Notice that we return the run_result value from Janet to C. But then we jump back into the Janet runtime in order to extract the background color. But! We have to add the lines-to-draw value as a GC root before we give control back to the Janet VM. We don’t want the garbage collector to have a chance to collect that value before we’re done with it!

In fact any time we give control to the Janet VM with janet_pcall or another function like that, we’re giving the garbage collector a chance to run, so we have to make sure that we set up the GC roots for any Janet value that we have a reference to in C code. Once we’re out of the VM for good, we can remove the root, because the Janet GC won’t run unless we either run some Janet code or explicitly trigger a collection.

And now we are almost done. But we’re missing something very important, and we can’t leave the chapter until we fix it: when we created our images and environments, we added them as janet_gcroots. But we never called janet_gcunroot on them! Which means we have a memory leak.

In order to plug it, we’ll have to add four more simple functions:

void retain_environment(uintptr_t environment_ptr) {
  janet_gcroot(janet_wrap_table(reinterpret_cast<JanetTable *>(environment_ptr)));
}
void release_environment(uintptr_t environment_ptr) {
  janet_gcunroot(janet_wrap_table(reinterpret_cast<JanetTable *>(environment_ptr)));
}

void retain_image(uintptr_t image_ptr) {
  janet_gcroot(janet_wrap_buffer(reinterpret_cast<JanetBuffer *>(image_ptr)));
}
void release_image(uintptr_t image_ptr) {
  janet_gcunroot(janet_wrap_buffer(reinterpret_cast<JanetBuffer *>(image_ptr)));
}

I call these functions retain and release, because we’re going to treat Janet values as if they are reference-counted, which they basically are. The reference counts aren’t intrusive like you might be used to — when we “retain” a value, we’re really adding it to a list, and when we “release” a value, we’re removing it from the same list — but still, values can appear in the Janet root list multiple times, and janet_gcunroot will only remove one entry for the corresponding value.

So: how do we use these?

Well, for every image returned from toodle_compile, we’ll need to eventually call release_image. And for every image returned from toodle_start, we’ll need to call release_environment.

But! Remember that our program actually needs to hold onto two images: the image of the currently-running program (so that we can restart it), and the image of the “next” program that we’ve successfully compiled (so that we can switch over to it without having to re-compile the user’s script). And these values might be the same value at many points in time! So we’ll also need to call retain_image when we mark a current image as the “active” image, to ensure that it doesn’t get garbage collected when it is no longer the “next” image.
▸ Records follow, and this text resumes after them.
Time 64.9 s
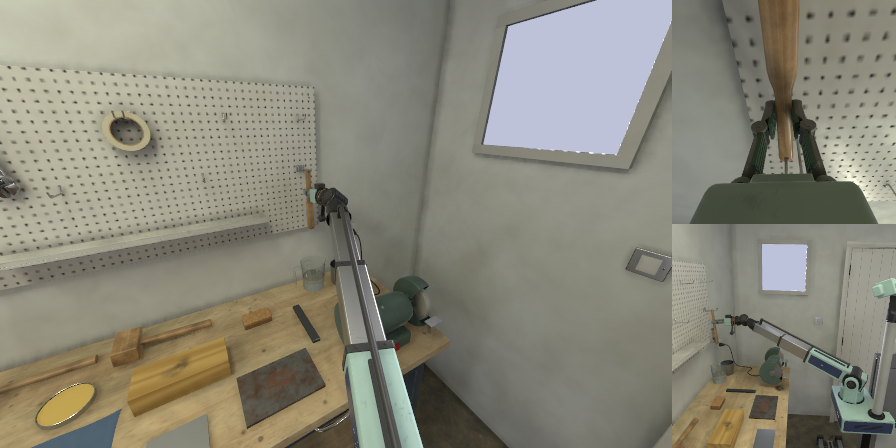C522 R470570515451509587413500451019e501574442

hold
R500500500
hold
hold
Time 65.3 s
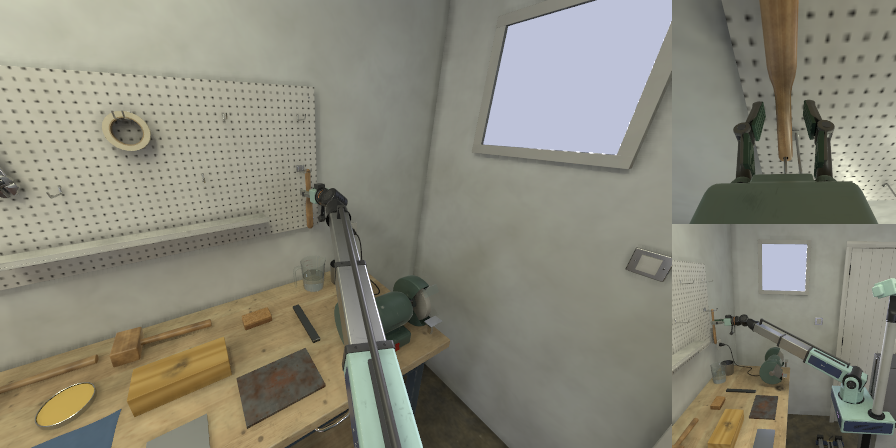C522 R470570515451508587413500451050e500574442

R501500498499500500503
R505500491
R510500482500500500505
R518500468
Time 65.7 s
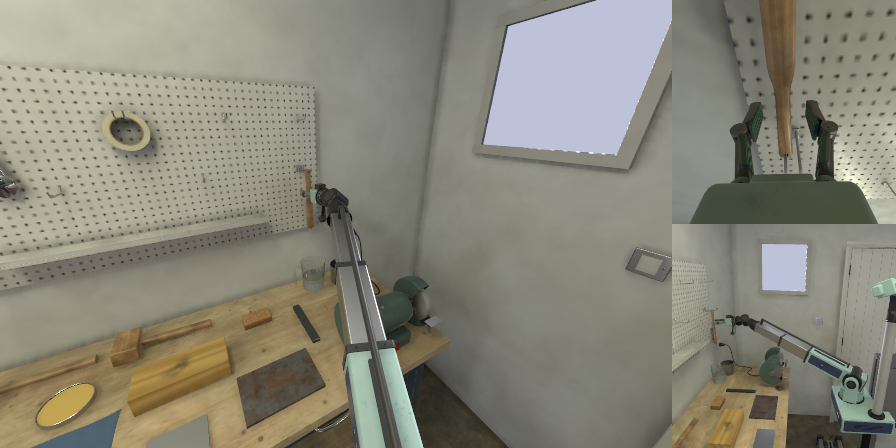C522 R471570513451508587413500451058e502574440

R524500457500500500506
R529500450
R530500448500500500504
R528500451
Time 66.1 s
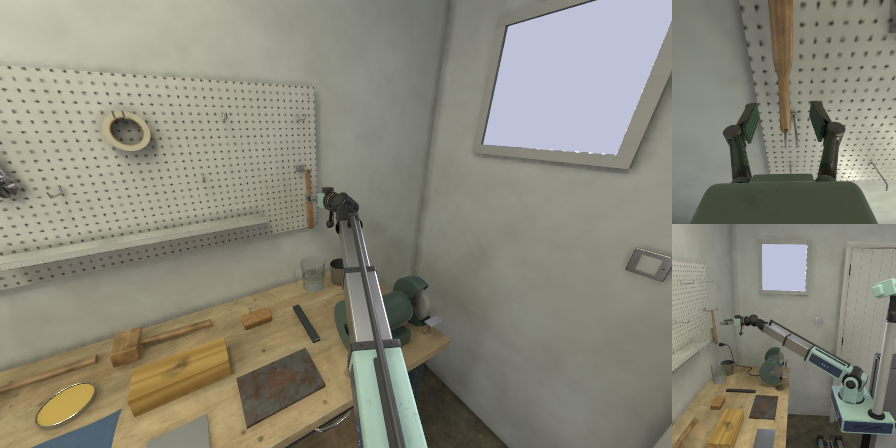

Which means that we’ll need to call release_image one more time, on the previous “active” image, before we retain the new one.

I won’t go too much into reference-counted memory management in this book, but it’s essentially a matter of balancing parentheses. Whenever we create or retain a value, we need to remember to release it later. And if we ever create a new reference to a value, we have to remember to retain it, and then to release it, once the reference changes or goes out of scope.

Our program has two variables that can reference Janet values:

let potentialNextImage: Image | null;
let currentImage: Image | null;

These values might be the same, or they might be different. But whenever we say currentImage = potentialNextImage — whenever we promote a newly compiled image to be the “current” program — we’re essentially taking another reference to the same Janet value. So we want to retain that image (and release the previous image).

Okay. Now that we’ve fixed the leaks, we’re basically done. But there’s one final detail of the implementation that’s worth mentioning.

We have to parse the returned “list of lines” into a C++ struct, which Emscripten will automatically translate into a JavaScript object for us. But we’re parsing values that are produced, in part, by a script that Marley wrote. And Marley, as you know, is not to be trusted: even though a turtle is supposed to yield lines, Marley could have written turtles that misbehave, and yield arbitrarily crazy values.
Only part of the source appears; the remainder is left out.